Bab 3

1.1K 123 5
                                    


"Bayanaka?!"

Anggara berdehem. Kedua matanya memberikan isyarat pada sang adik untuk membenahi ucapannya, menjaga kewibawaan Bayanaka, mengingat masih ada dayang dan beberapa prajurit jaga di sekitar mereka.

"Oh, maaf, maksud hamba Gusti Raden Bayanaka", Mayasari menunduk.

"Lebih baik, kita mencari tempat untuk bercakap-cakap. Agar lebih nyaman."

Bayanaka dan Mayasari mengangguk.
Tak lama, ketiga bangsawan itu sampai di sebuah taman sari milik Patih Sanjaya. Taman itu dibuat khusus untuk Mayasari. Berbagai macam bunga ada di sana. Bau harum selalu semerbak di sekelilingnya. Sang Patih sengaja membangun taman sari dekat kamar sang putri agar gadis itu tidak merasa bosan di kepatihan. Selain itu, sang putri berwenang untuk merawat taman yang indah tersebut. Dua burung kenari berkejar-kejaran di atas kolam ikan mas saat ketiga sahabat yang menarik mata itu berjalan melewatinya.

"Katakan padaku Kangmas, apa yang membuat seorang Bayanaka yang dulu jail dan suka membuat onar berubah menjadi seorang kesatria gagah dan terkenal akan kehebatannya melatih para prajurit."

Anggara, yang berjalan di belakang adik dan sahabatnya, hanya tertawa kecil.

"Katakan padaku juga, Anggara, apa yang membuat putri kecil kita menjadi seorang apsari jelita yang digilai para kesatria sampai-sampai dia lupa pada sahabatnya ini."

"Aku tidak lupa, Bayanaka. Aku hanya sedikit tidak ingat."

Bayanaka menghela napas.

"Sepertinya peluangku sudah tidak ada, Anggara. Lihatlah, begitu banyaknya kesatria rupawan yang datang kepadanya sampai dia lupa bahwa sahabat di sampingnya ini juga tak kalah menariknya dengan para kesatria itu."

"Sudahlah, Bayanaka, jangan menggodanya terus. Nanti aku juga yang kena imbasnya."
Anggara yang dari tadi mengawasi akhirnya membuka mulut.
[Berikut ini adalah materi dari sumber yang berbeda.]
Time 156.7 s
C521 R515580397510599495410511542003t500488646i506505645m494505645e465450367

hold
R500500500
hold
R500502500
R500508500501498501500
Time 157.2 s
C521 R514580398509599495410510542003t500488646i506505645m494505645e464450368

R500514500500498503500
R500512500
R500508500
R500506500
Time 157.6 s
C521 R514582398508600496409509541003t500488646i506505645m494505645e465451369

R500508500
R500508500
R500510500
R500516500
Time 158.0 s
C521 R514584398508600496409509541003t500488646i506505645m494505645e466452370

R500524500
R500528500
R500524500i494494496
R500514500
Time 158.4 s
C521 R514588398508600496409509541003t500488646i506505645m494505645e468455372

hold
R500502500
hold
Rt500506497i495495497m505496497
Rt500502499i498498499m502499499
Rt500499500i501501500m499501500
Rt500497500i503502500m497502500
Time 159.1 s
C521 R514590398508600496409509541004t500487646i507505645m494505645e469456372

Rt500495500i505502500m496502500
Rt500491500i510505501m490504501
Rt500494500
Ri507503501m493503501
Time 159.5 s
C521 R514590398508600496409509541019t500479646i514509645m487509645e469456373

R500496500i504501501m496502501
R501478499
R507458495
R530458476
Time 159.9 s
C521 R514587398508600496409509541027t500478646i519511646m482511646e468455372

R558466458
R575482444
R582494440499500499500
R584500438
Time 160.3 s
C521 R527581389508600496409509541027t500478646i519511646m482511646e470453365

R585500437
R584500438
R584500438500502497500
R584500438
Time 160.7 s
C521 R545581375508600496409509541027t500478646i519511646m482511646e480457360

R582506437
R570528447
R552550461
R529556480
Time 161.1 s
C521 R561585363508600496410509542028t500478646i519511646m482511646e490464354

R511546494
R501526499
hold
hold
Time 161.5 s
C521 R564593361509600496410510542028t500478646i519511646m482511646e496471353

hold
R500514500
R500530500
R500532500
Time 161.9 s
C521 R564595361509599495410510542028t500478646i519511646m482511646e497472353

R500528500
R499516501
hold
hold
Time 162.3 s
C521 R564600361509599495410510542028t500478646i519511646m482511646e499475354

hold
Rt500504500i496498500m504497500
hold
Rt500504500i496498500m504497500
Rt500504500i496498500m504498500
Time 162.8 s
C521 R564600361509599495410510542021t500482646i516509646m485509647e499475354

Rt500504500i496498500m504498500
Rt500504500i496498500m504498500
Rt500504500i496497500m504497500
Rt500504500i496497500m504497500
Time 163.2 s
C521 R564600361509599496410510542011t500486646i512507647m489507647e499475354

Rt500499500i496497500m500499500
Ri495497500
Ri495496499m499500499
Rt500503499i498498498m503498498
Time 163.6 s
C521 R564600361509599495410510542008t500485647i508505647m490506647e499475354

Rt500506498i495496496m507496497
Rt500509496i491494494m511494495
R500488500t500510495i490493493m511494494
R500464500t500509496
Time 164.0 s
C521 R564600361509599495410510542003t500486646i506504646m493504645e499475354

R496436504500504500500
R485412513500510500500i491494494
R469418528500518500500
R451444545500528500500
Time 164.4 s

"Jadi, putri kecil kita masih suka marah?"
Bayanaka menggeleng-gelengkan kepalanya sembari mendecakkan lidah.

"Sayang sekali, putri secantik ini suka marah. Mungkin para kesatria itu mundur karena melihat dua tanduk di kepalanya."

Mayasari memejamkan kedua matanya sejenak. Habis sudah kesabarannya.

"Hei, hentikan! Hei! Mayasari, geli."

Tanpa belas kasihan, Mayasari menyerang Bayanaka dengan jurus menggelitiknya. Putri jelita itu paling tahu jika sang Gusti Raden sangat tidak suka digelitik.

"Rasakan ini." Mayasari terus menggelitik bagian perut Bayanaka yang kini wajahnya memerah.

"Jangan lari, Bayanaka!"

Mayasari mengejar Bayanaka yang berhasil meloloskan diri. Sementara adiknya asik bermain kejar-kejaran dengan sahabatnya, sang senopati muda hanya tersenyum. Pikirannya melayang ke masa lalu dimana Bayanaka kecil akan selalu menjahili adiknya, Mayasari. Jika putri jelita itu sudah merajuk dan mengancam akan mengadu pada Ramanya, barulah Anggara menenangkan. Anggara tahu, Ramanya tidak akan memarahi siapapun diantara ketiganya, tapi sebagai gantinya, adiknya itu akan mogok bicara, tak saling sapa beberapa hari sampai Bayanaka sendiri yang meluluhkan amarah sang adik, dengan bunga, wayang boneka, atau kejutan lain.

Diam-diam, Anggara merencanakan sesuatu. Rencana yang sudah ada sejak dulu tapi selalu diurungkan. Mungkin, Ramanya akan menyetujui hal ini. Menjodohkan adiknya dengan sahabat yang sudah lama dia kenal. Kenapa tidak? Mereka serasi. Dan ikatan keluarga mereka akan semakin erat. Bayanaka akan naik tahta sebentar lagi dan adiknya akan menjadi prameswari. Bersama, mereka bisa memperkuat nagara Haningan dan menjadikannya nagara terhebat. Anggara tersenyum lagi. Mungkin dia bisa membicarakan hal ini nanti jika Ramanya pulang.